Vilariño o la calma

Camino de Liquen Negro se expone en Gijón

Gijón,
Manuel Vilariño. Black Beach, 2008
Manuel Vilariño. Black Beach, 2008
Manuel Vilariño. Animal insomne 2, 2007
Manuel Vilariño. Animal insomne 2, 2007

Los buenos conocedores de la fotografía de Manuel Vilariño sabéis que sus imágenes trascienden la mera belleza visual, aunque esta sea evidente: sus paisajes, naturalezas muertas o retratos de animales, de composición muy cuidada y casi siempre clásica, contienen referencias filosóficas y un sentido poético agudo que el estudio meticuloso de pliegues, colores o texturas no enfría sino que acentúa. Él mismo, poeta además de  artista, lo ha reconocido alguna vez: Mi fotografía no existiría si no existiera la poesía, porque es un todo indivisible.

El que fuera Premio Nacional de Fotografía en 2007 presenta, entre el 28 de octubre y el 13 de diciembre en el espacio Bea Villamarín de Gijón, “Camino de Liquen Negro”, un proyecto en el que la naturaleza y el mundo animal lo son todo pero que trae a nuestra memoria también sus bodegones, por el dramatismo y la austeridad presente en su producción independientemente de la temática abordada y porque sus animales, a veces muertos, conectan con la tradición de las vanitas, sus plumas, pelos y pelajes.

Aunque estas fotografías son fruto de la observación lenta del paisaje que posibilita la elección de luces, encuadres y espacios adecuados a sus propósitos, no encontramos en ellas asomo de pintoresquismo ni de interés científico o documental; estas naturalezas sirven, como el conjunto de la obra de Vilariño, a propósitos más abstractos: crear imágenes que transmitan verdad, que nazcan de su profunda comprensión del paisaje y que nos inviten a introducirnos en él tras contemplarlo sin prisa y elegir nuestro mejor enfoque sobre él, el que nos permita entrar en la fotografía y salir de ella después.

Manuel Vilariño.
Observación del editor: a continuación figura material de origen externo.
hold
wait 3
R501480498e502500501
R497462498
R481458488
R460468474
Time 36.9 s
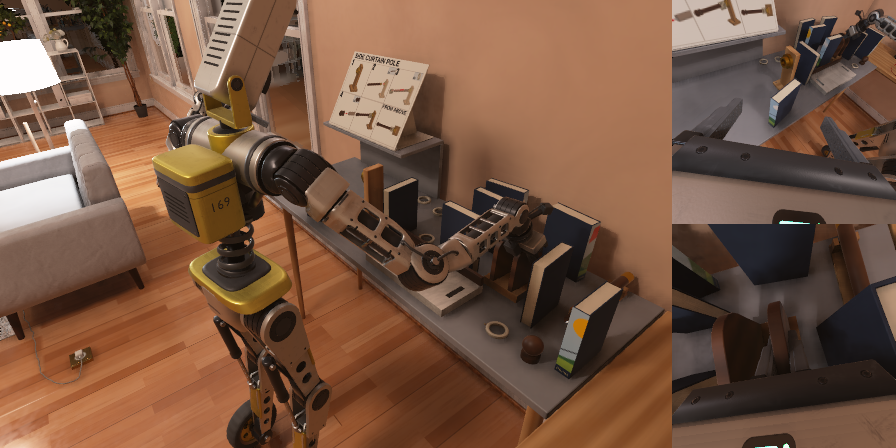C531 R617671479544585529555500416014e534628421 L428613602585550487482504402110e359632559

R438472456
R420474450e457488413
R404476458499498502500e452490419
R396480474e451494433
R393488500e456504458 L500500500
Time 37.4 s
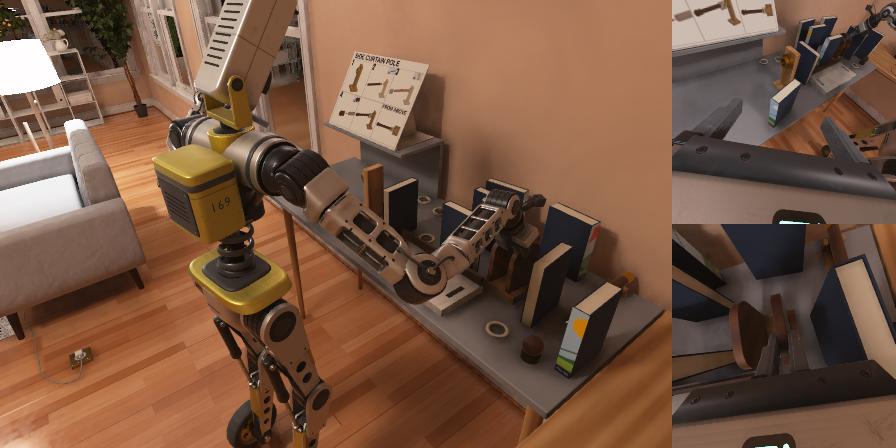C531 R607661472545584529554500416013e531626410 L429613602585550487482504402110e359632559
Diario de invierno. Desde 2009
Manuel Vilariño. Diario de invierno, desde 2009

Lo explica así Alberto Ruiz de Samaniego: Vilariño nos propone una forma de aproximación que participa, al tiempo, del juego del alejamiento. El juego de lo lejano y lo próximo es el modo – o mejor: el vuelo- de su poética. La indecisión o el temblor es lo que relaciona esta cercanía exterior, o esta intimidad lejana. Por ello los elementos de sus paisajes son prácticamente insituables, nunca dados de forma terminante en un lugar y un tiempo; cada uno abriendo su propia campana de espacio, y de duración. La dimensión de la imagen fotográfica siempre ha sido en Vilariño un ámbito de meditación, como en sus bodegones: la mirada se abre a los espacios elementales con especial lentitud, recoge con demora todas y cada una de las partículas radiantes de lo que, vivo, se ilumina y transcurre en el espesor de una propagación tras las tinieblas.
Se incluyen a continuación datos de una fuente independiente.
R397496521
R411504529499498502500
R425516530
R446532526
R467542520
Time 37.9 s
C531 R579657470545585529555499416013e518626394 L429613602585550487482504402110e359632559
Los paisajes de Vilariño, la frontalidad desarmante de sus animales, funcionan también como signos o trazos de una hipnosis. El detalle suave, aterciopelado, de los negros, las texturas como de grafito de sus grises, la mirada próxima de sus criaturas, devoran el ojo. La imagen entonces se abre como un amanecer, o como una boca profunda. De nuevo, es el lugar o el organismo mirado que se proyecta entero como una constelación, como un continente, insondable. Proximidad de lo lejano, como el vuelo de un pájaro, transfigurado en su caída, en su desaparición que es un destello y, al tiempo, ya una sombra. Pues es grande y misterioso el territorio de intimidad que Vilariño guarda con las aves – como con las aguas, y con el fuego-. Acontecimientos puros, cualidad casi intangible del vuelo y de la espuma, del resplandor y el aire. Del fulgor.